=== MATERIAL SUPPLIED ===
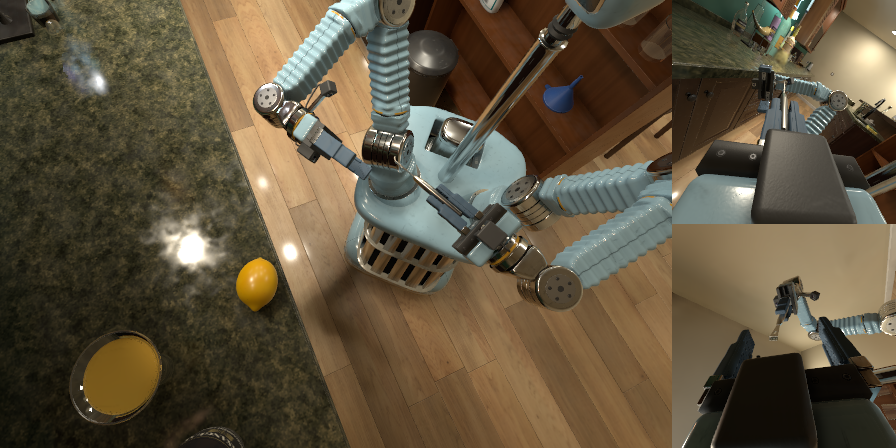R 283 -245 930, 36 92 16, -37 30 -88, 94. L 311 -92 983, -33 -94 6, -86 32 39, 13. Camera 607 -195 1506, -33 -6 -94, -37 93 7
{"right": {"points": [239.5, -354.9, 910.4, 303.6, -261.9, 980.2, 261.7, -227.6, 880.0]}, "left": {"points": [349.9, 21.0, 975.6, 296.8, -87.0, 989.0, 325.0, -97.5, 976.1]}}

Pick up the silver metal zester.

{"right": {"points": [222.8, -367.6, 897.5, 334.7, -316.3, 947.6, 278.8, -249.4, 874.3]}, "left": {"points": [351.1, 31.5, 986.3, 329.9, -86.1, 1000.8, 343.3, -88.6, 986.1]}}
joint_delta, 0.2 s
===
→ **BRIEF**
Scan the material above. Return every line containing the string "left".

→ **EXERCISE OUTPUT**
{"right": {"points": [239.5, -354.9, 910.4, 303.6, -261.9, 980.2, 261.7, -227.6, 880.0]}, "left": {"points": [349.9, 21.0, 975.6, 296.8, -87.0, 989.0, 325.0, -97.5, 976.1]}}
{"right": {"points": [222.8, -367.6, 897.5, 334.7, -316.3, 947.6, 278.8, -249.4, 874.3]}, "left": {"points": [351.1, 31.5, 986.3, 329.9, -86.1, 1000.8, 343.3, -88.6, 986.1]}}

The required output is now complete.